No hot horn, but I'll check that tomorrow (have the OEM manual). I was also wondering what I should see on the gauge if I jumper from the top of the sender to the block with the key in "run". I'm guessing it should read at the bottom of the range. I'm still a bit suspicious of grounds. What is suggested regarding making sure the guage is properly grounded? It is a 40 year old boat with 40 year old wiring, so it is feasable that the guage is ok and the issue is else where. In any case, I highly doubt the motor is suspect, as I have plenty of water from the pee hole and the motor ran over 40 miles at 4500 rpm yesterday without a hic-up.
You can easily test the gauge's ground by taking a DC volt reading between the ignition (purple wire) terminal on the gauge and the ground TERMINAL on the gauge with the key on. Don't take the reading between the ignition terminal and the grounding terminal strip, etc. You want to test if the wire connected to the gauge's ground terminal is actually grounding it. If you see "battery voltage" (~12+ volts) you know that the wire attached to the ground terminal on the gauge is well grounded.
You can also check the adequacy of the wire that goes between the sender on the engine and the gauge by testing resistence from the gauge end to the sender. Should be very, very small.
If in doubt, replace ground and sender wire and see if that helps.
To test the gauge itself, one test you could try, assuming the purple/ignition , ground, and sender wires are all good and on the proper place on the gauge:
1 - cold engine, key on: gauge should read 0 - or whatever is considered normal for the cold engine. At or near bottom of the gauge's scale.
2 - cold engine, key on, ground the "S" (sender) terminal - gauge should peg at highest reading.
#2 would indicate that the gauge would read properly IF (this I'm not sure of) the sender on the engine is intended to move toward lower resistence when the engine heats up, and eventually approach zero resistence when it's really hot. This is what you're simulating at the gauge by grounding the sender wire - zero resistence.
This is my guess as to how it is designed to work. I guess it could be opposite in that the resistence is 0 or low when cold and high or infinity when hot, in which case the gauge test would be opposite.
Most gauges come with specs on what the resistence should be for the sender at the two extremes of it's operation and how to test the gauge (like the example above). But with your old gauge, that info might not be available. you can try the above and see what you find.

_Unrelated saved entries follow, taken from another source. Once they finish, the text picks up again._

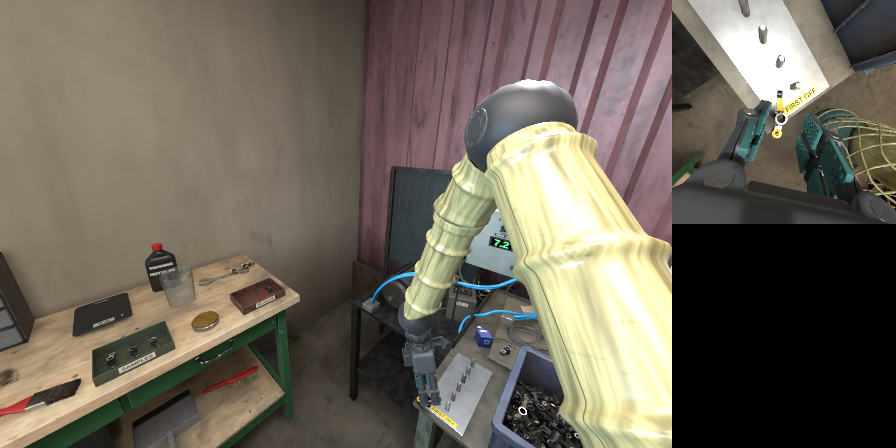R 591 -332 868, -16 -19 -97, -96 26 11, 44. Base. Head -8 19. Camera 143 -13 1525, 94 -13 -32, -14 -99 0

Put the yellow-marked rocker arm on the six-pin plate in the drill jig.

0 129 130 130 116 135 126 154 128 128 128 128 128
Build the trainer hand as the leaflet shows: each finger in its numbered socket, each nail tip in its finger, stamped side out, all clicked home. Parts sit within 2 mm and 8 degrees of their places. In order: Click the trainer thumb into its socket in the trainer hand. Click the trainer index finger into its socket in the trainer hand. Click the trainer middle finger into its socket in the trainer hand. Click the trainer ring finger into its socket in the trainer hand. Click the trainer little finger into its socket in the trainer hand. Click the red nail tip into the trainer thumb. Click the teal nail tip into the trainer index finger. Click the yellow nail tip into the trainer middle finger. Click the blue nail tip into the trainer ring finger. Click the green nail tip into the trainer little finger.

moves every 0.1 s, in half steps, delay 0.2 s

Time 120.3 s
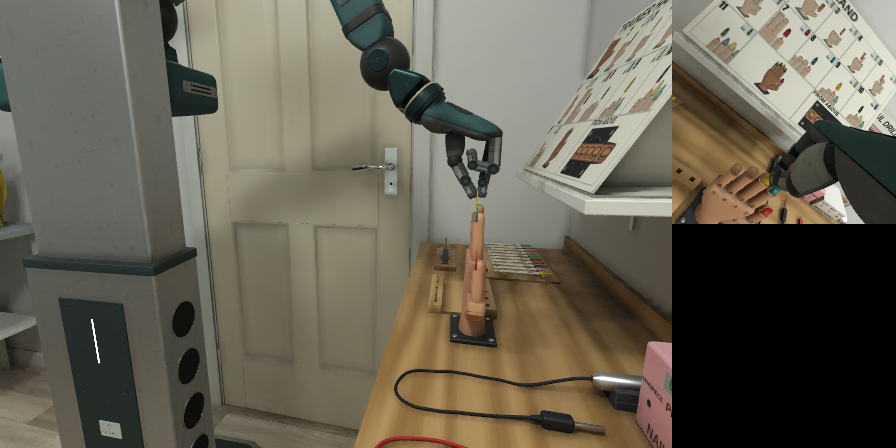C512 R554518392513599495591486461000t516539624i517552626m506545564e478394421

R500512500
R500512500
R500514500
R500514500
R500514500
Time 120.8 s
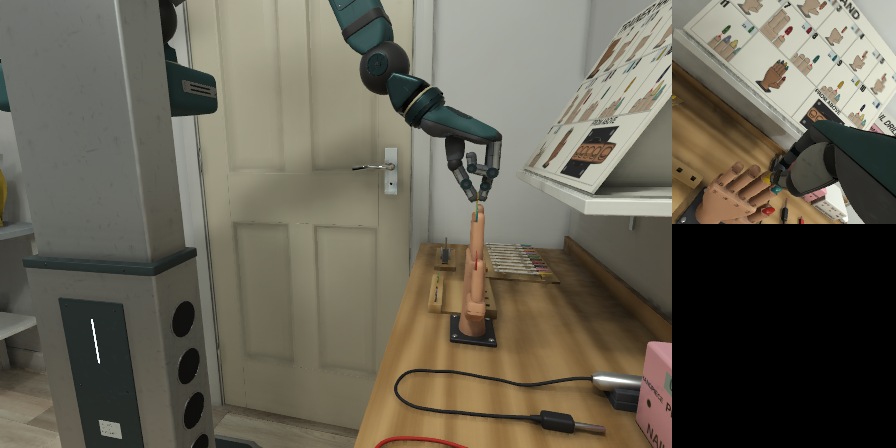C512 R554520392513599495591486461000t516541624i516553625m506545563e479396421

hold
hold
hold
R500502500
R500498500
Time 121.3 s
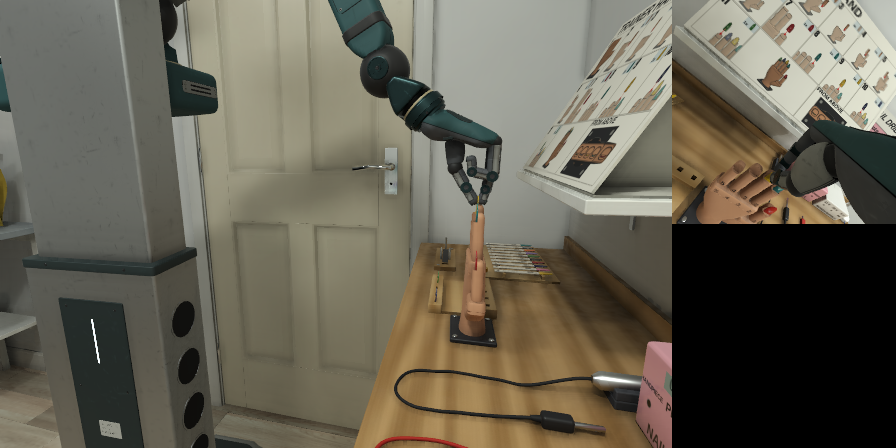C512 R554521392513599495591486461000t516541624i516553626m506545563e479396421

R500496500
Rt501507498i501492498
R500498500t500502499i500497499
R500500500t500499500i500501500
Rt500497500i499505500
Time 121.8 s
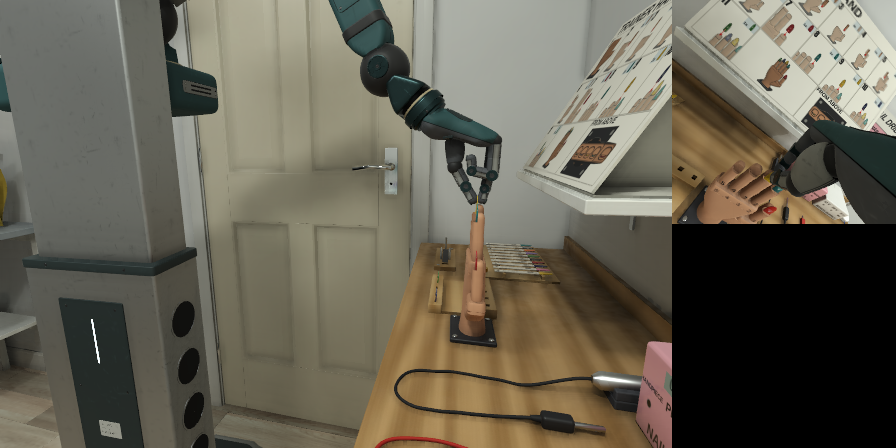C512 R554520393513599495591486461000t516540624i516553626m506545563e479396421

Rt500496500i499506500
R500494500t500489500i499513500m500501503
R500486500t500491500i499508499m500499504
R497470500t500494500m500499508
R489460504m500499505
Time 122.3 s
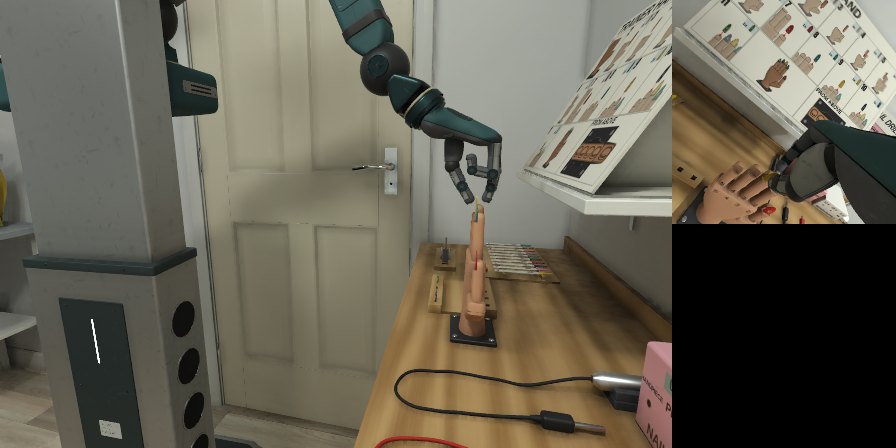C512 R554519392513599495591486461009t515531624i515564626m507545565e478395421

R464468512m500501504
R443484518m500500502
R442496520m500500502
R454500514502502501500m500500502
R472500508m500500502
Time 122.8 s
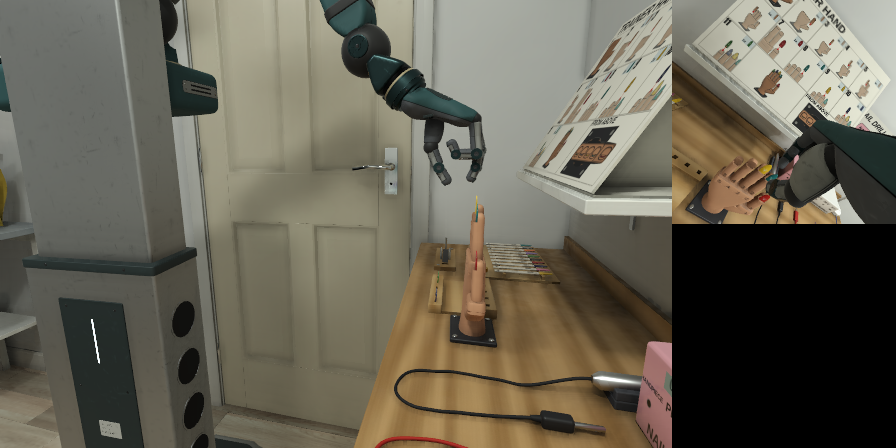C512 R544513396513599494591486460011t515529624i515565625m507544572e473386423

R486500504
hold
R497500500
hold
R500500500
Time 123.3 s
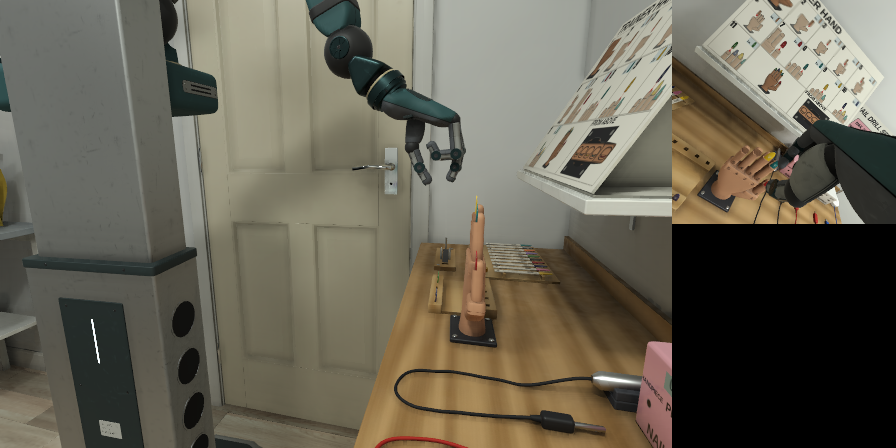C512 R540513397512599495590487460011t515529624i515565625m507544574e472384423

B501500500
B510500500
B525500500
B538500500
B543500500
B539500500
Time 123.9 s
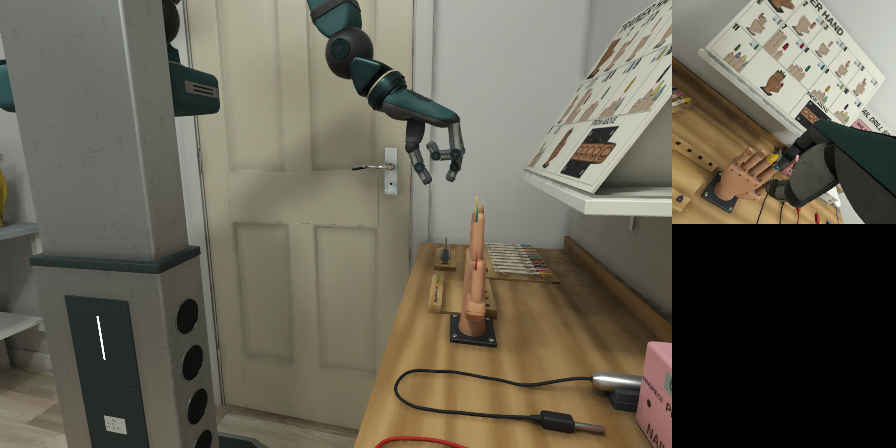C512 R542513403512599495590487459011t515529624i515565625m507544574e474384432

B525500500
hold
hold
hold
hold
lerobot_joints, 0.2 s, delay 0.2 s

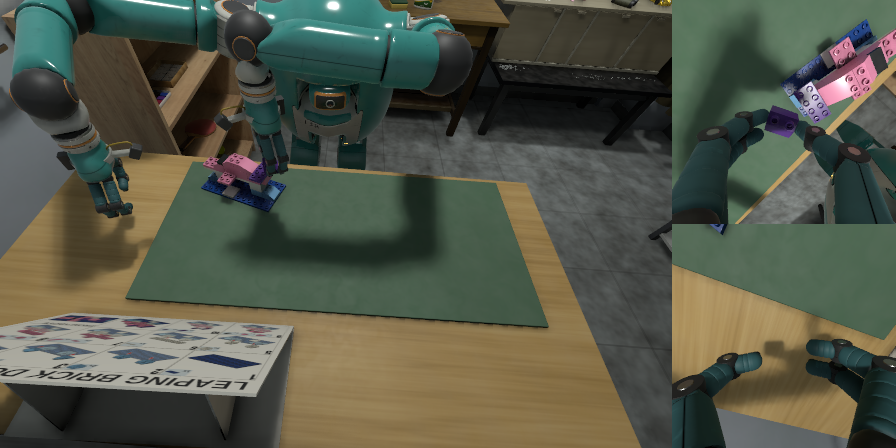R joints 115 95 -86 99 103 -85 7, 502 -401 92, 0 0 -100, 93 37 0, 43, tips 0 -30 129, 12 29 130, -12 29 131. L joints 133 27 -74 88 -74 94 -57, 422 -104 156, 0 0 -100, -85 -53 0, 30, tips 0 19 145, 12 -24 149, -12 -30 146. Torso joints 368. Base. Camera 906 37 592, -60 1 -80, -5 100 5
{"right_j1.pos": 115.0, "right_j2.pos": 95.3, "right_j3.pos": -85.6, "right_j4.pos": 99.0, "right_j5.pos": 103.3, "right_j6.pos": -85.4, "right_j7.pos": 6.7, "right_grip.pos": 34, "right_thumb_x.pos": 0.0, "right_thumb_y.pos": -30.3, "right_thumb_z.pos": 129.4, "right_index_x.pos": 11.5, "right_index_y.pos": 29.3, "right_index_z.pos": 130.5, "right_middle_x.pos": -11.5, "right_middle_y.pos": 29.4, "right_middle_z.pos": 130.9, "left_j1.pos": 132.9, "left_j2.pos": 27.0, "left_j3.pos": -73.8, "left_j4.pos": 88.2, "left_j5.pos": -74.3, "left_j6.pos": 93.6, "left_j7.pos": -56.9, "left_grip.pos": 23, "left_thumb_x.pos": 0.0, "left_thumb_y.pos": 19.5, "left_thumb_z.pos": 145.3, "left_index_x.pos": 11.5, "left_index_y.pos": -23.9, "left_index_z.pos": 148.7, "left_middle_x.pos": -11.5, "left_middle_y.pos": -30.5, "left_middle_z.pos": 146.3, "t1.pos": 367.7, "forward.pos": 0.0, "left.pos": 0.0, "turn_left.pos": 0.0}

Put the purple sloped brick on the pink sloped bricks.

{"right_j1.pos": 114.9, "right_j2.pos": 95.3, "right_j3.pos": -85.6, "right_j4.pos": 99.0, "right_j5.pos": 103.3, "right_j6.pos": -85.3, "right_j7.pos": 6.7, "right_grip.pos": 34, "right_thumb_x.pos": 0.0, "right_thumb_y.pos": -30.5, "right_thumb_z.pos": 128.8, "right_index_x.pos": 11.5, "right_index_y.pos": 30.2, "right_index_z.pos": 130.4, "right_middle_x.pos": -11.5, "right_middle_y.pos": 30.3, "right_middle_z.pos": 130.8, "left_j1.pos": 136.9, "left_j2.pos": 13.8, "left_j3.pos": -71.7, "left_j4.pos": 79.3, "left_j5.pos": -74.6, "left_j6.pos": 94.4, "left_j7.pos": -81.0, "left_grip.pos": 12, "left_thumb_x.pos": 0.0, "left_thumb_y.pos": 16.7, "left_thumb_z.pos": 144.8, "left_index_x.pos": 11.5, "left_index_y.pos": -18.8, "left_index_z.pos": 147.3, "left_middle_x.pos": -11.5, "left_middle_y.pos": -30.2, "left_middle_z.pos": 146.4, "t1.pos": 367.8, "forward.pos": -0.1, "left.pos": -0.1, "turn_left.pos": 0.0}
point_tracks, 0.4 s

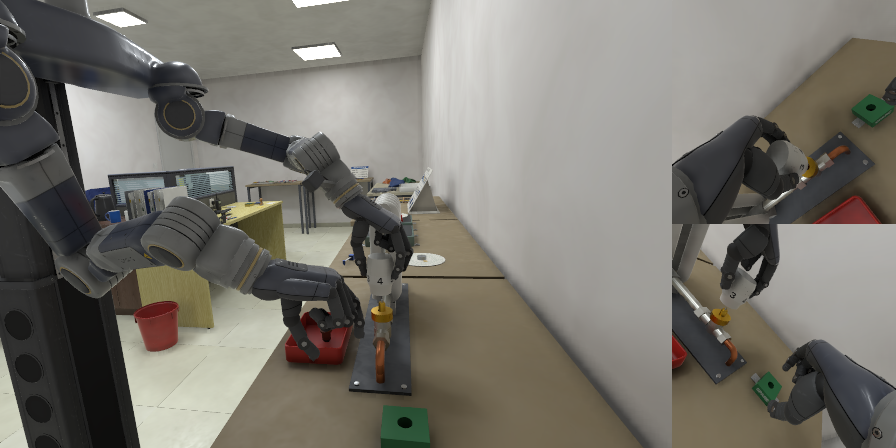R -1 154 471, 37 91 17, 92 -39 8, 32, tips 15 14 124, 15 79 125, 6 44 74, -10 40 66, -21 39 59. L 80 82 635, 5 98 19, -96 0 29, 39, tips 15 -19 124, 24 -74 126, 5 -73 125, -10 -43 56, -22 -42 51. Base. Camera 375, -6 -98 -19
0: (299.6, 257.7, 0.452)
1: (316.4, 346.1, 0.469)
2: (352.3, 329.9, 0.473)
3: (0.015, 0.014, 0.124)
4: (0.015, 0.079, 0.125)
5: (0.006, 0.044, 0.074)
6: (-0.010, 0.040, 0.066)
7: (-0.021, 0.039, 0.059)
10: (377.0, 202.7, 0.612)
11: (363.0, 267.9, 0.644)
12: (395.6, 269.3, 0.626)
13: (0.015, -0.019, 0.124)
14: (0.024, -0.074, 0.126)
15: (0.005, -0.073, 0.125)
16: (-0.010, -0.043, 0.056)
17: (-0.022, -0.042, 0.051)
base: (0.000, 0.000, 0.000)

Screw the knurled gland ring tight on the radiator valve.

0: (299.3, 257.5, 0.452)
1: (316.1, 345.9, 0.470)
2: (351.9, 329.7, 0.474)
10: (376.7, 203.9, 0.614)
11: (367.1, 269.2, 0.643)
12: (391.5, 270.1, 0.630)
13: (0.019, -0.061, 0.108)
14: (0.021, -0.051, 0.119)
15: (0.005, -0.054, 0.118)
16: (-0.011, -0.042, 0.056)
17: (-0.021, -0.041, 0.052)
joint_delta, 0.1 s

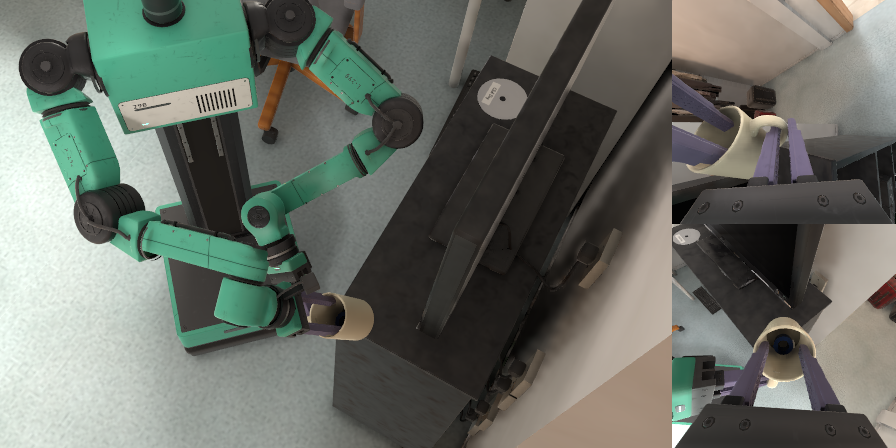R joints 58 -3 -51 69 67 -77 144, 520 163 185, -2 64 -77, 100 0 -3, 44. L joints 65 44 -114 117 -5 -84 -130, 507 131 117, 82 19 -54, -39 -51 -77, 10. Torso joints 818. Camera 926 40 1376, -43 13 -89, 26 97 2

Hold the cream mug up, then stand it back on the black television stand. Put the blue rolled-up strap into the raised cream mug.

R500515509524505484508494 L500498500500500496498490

Just thinking about it... again kind of guessing... if your gauge operates properly on the two tests above, and if the sender wire is good, but you still think it is reading too high: my guess then is that the sender is bad - it is not moving through the resistence range as it should be for a given temperature. The only ways I can think of testing this are:
take the sender off and test resistence as you heat it to known temperatures. This however would require that you know what the resistence should in fact be at those temps. This info might be available - it is for newish gauges in the instruction / troubleshooting info. But for an older one like yours??
OR: double check the temp with the infrared thermometer. If the gauge itself tests out OK, but the IR thermometer shows it is reading inaccurately, you can assume the sender is bad.
Chances are you will have to buy a sender + gauge combo anyway -- so your path of least resistence, IMHO!!, is to (a) test ground of the gauge and the wire to the sender and (b) check actual temp with an IR thermometer. IF properly gounded, good sender wire, but not accurate, just buy a new gauge and sender.